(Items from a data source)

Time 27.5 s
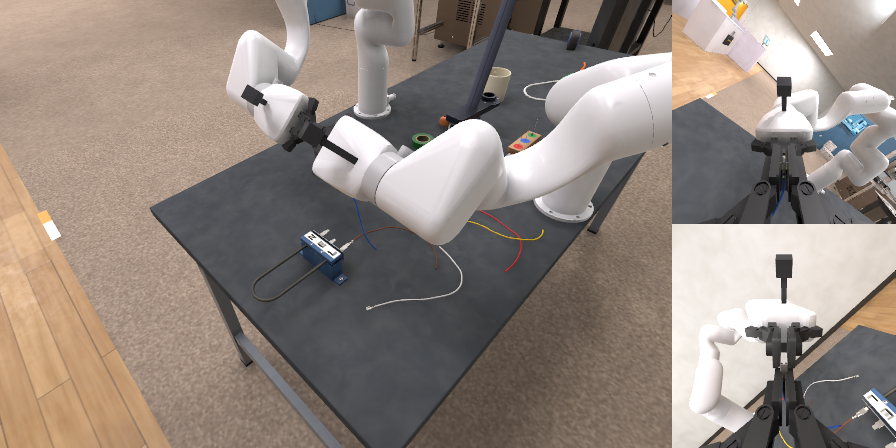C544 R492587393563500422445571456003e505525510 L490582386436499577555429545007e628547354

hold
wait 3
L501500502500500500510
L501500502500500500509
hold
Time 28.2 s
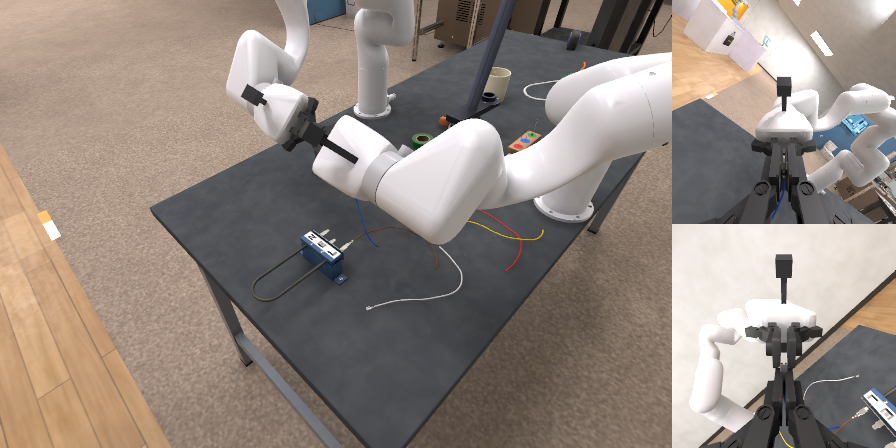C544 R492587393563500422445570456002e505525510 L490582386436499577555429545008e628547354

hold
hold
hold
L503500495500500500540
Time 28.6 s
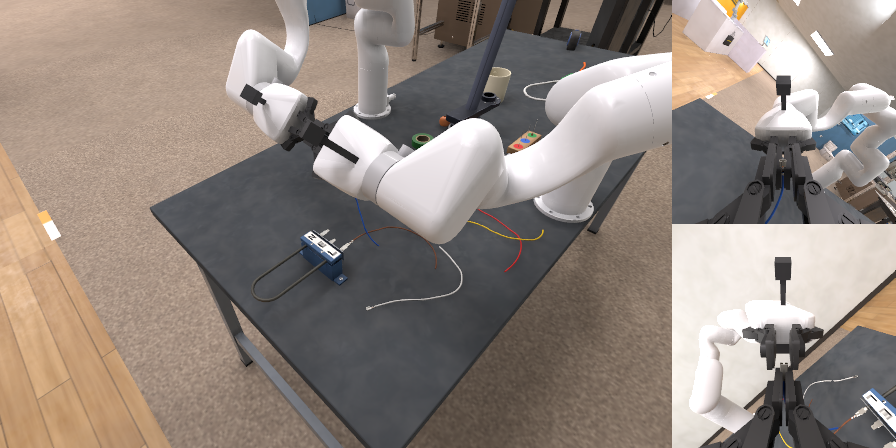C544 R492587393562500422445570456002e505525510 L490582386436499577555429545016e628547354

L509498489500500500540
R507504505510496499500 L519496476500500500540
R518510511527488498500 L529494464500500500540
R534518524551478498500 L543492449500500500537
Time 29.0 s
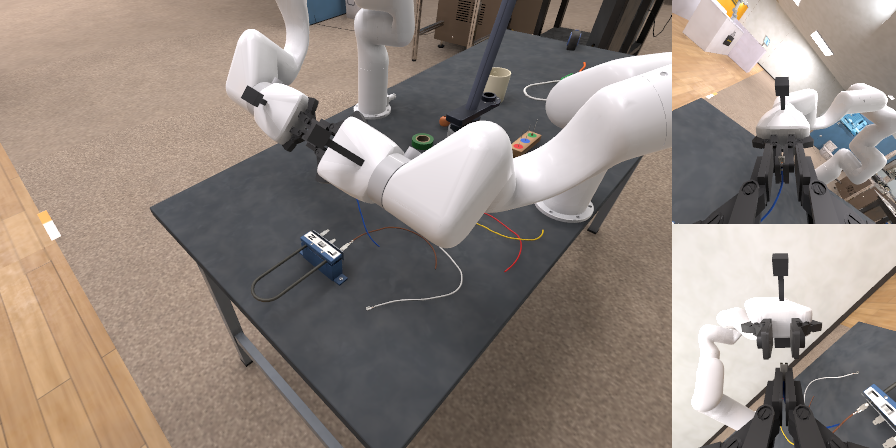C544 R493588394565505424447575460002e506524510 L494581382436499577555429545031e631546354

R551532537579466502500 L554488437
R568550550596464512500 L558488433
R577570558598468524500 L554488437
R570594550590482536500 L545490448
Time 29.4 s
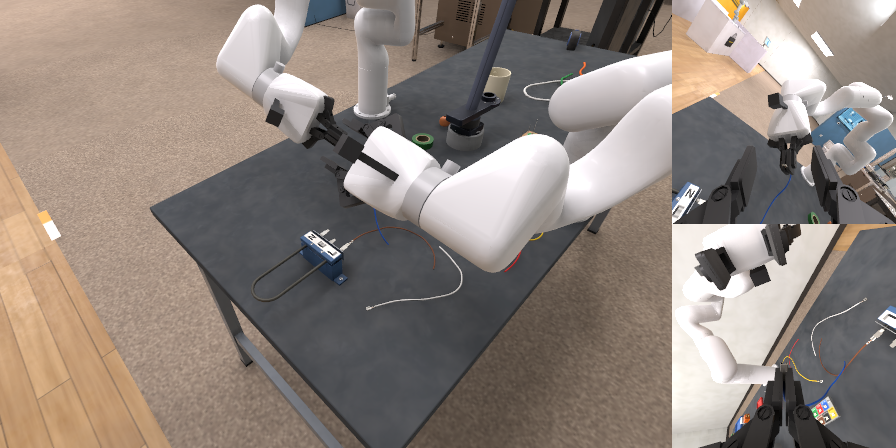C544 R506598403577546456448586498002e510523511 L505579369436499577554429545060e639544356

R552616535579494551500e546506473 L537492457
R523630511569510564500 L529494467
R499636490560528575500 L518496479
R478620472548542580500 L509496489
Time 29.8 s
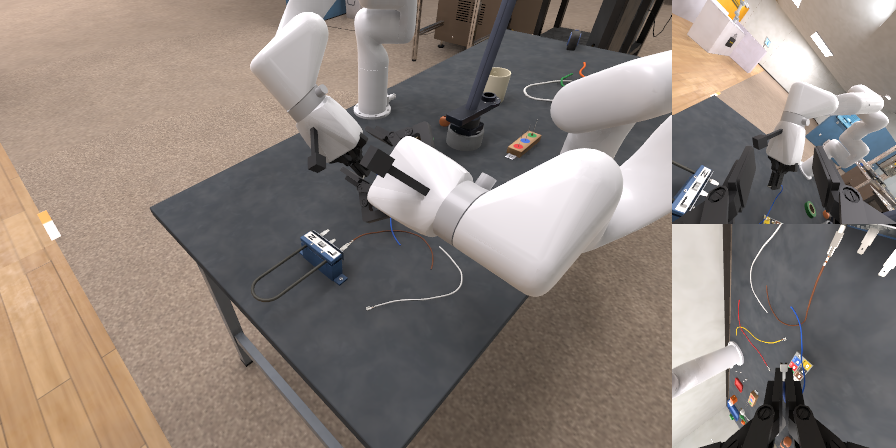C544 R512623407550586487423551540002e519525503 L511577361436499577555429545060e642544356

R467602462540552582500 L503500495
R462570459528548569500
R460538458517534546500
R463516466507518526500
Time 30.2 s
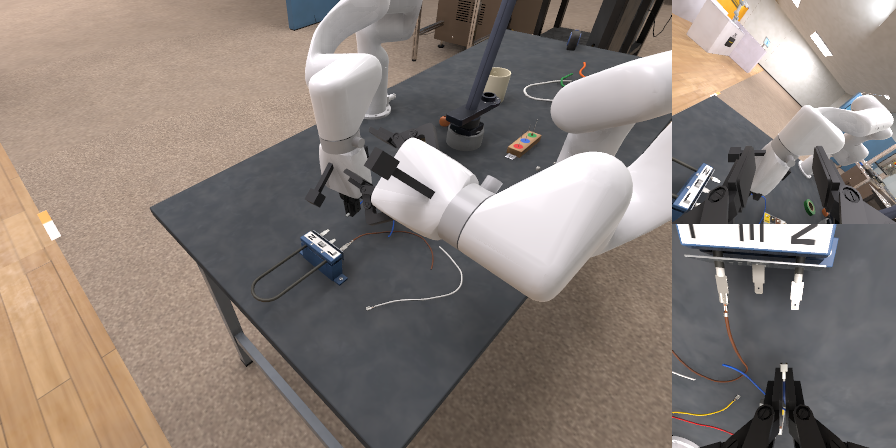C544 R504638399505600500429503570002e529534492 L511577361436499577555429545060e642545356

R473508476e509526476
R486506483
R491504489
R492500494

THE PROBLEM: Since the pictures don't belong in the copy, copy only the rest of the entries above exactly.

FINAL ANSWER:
Time 27.5 s
C544 R492587393563500422445571456003e505525510 L490582386436499577555429545007e628547354

hold
wait 3
L501500502500500500510
L501500502500500500509
hold
Time 28.2 s
C544 R492587393563500422445570456002e505525510 L490582386436499577555429545008e628547354

hold
hold
hold
L503500495500500500540
Time 28.6 s
C544 R492587393562500422445570456002e505525510 L490582386436499577555429545016e628547354

L509498489500500500540
R507504505510496499500 L519496476500500500540
R518510511527488498500 L529494464500500500540
R534518524551478498500 L543492449500500500537
Time 29.0 s
C544 R493588394565505424447575460002e506524510 L494581382436499577555429545031e631546354

R551532537579466502500 L554488437
R568550550596464512500 L558488433
R577570558598468524500 L554488437
R570594550590482536500 L545490448
Time 29.4 s
C544 R506598403577546456448586498002e510523511 L505579369436499577554429545060e639544356

R552616535579494551500e546506473 L537492457
R523630511569510564500 L529494467
R499636490560528575500 L518496479
R478620472548542580500 L509496489
Time 29.8 s
C544 R512623407550586487423551540002e519525503 L511577361436499577555429545060e642544356

R467602462540552582500 L503500495
R462570459528548569500
R460538458517534546500
R463516466507518526500
Time 30.2 s
C544 R504638399505600500429503570002e529534492 L511577361436499577555429545060e642545356

R473508476e509526476
R486506483
R491504489
R492500494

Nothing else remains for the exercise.